Ultra-processed foods — high in additives, refined oils, and sugar — are increasingly linked to poor mental health outcomes in large population studies. Swapping even a portion of daily ultra-processed intake for whole or minimally processed food tends to produce measurable mood improvements.

Practical Changes for Busy Londoners

If you work in the City and your lunch is either grabbed hastily or skipped entirely, the cumulative effect on mood and anxiety can be significant.
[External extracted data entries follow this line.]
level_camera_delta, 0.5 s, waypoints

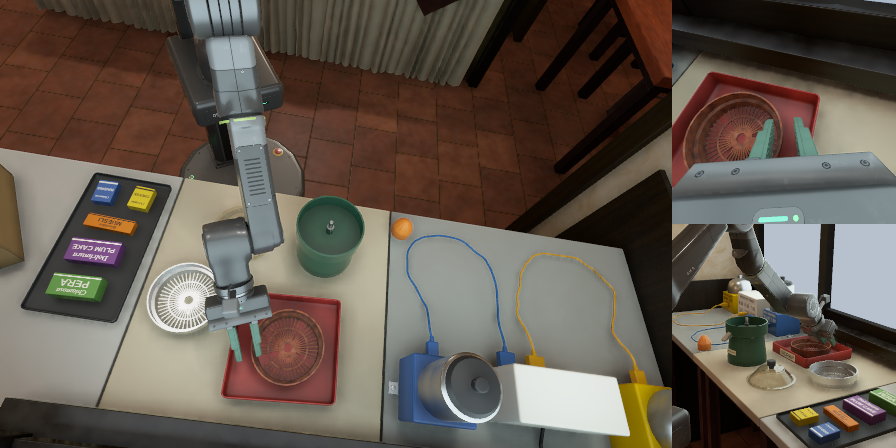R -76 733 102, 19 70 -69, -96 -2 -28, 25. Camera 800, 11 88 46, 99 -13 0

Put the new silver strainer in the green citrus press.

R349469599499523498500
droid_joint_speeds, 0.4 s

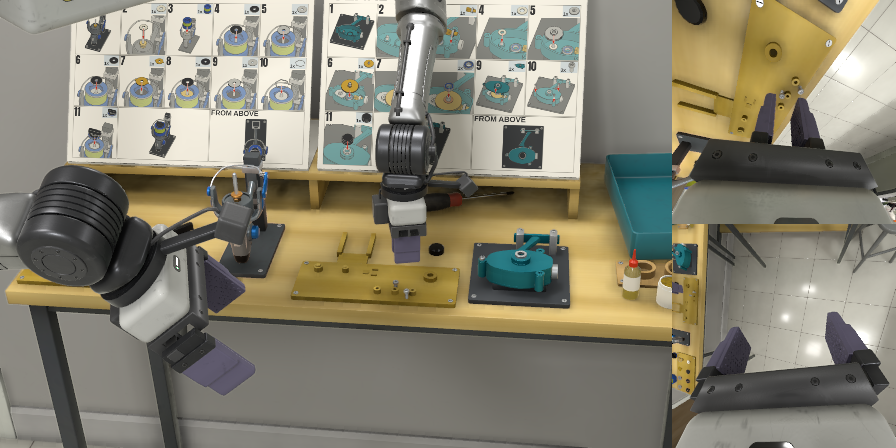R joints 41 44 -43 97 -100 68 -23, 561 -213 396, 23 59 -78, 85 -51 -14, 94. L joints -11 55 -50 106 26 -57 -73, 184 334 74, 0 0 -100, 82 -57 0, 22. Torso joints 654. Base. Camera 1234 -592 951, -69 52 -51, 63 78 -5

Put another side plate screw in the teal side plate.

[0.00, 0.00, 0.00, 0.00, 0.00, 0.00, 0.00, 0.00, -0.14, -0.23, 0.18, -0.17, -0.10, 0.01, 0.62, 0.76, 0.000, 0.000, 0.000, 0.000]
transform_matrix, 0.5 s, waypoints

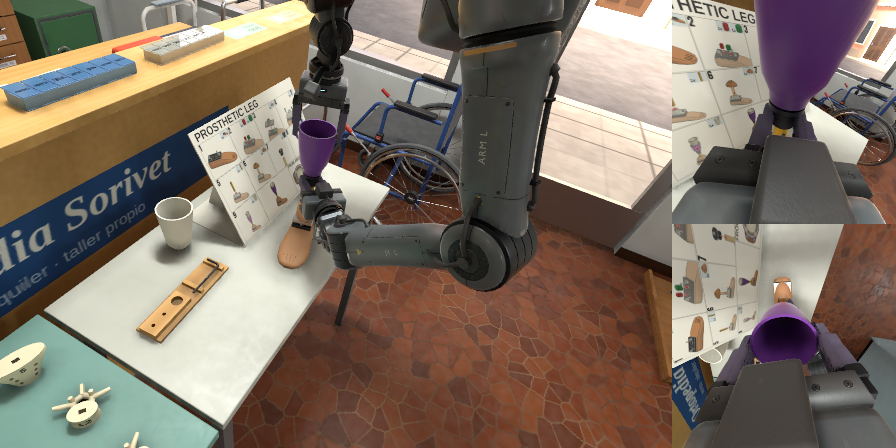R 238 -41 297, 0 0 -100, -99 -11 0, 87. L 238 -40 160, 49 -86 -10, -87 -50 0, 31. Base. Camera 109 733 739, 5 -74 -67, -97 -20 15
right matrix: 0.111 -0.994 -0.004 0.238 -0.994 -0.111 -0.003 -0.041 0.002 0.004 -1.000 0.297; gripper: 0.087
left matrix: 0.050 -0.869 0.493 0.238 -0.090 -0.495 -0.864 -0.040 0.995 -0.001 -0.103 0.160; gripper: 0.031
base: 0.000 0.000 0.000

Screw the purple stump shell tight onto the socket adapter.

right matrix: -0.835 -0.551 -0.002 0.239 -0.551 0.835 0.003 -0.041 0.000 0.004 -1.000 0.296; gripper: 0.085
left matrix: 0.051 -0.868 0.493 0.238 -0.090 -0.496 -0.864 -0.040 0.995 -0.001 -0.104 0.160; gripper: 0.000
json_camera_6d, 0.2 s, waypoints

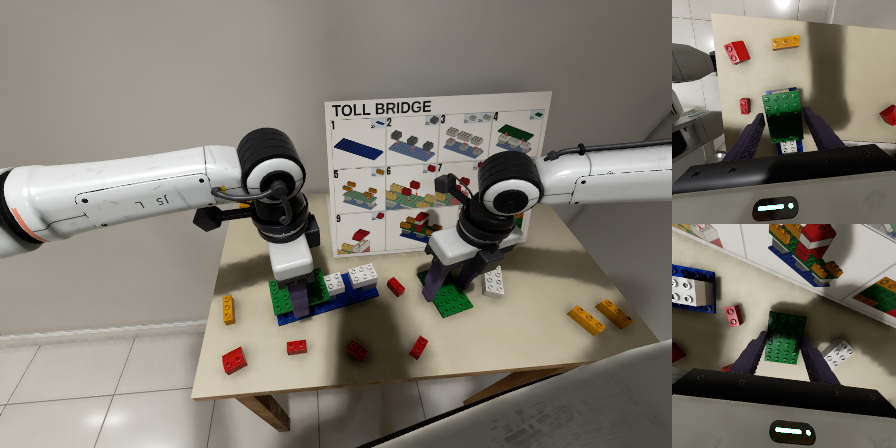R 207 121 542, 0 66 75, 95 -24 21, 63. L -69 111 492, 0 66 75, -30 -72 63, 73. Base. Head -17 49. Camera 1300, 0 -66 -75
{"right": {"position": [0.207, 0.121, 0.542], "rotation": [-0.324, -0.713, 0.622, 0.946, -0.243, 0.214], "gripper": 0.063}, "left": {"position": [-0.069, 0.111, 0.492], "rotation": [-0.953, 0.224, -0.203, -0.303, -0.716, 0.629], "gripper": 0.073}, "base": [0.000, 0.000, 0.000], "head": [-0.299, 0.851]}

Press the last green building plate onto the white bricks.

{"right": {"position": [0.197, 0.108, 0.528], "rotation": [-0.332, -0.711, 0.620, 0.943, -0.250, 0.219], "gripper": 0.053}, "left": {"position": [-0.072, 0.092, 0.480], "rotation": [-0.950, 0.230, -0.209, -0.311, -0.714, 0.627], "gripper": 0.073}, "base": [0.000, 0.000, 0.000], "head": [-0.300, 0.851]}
Prioritising a proper midday meal — with protein, fibre, and healthy fats — helps stabilise energy and cortisol for the entire afternoon.

Vanda's Kitchen at Selfridges Food Hall, close to St Paul's Cathedral in EC4, is built around exactly this kind of nourishing, balanced food. Halal-certified, completely nut-free, and prepared with whole ingredients, the menu is designed for people who want food that genuinely supports how they feel — not just fills a gap.

Small dietary shifts compound over time. You do not need a perfect diet to reduce anxiety — you need a consistent one. Regular meals, adequate protein, plenty of plants, and less caffeine and sugar will give your nervous system what it needs to stay balanced.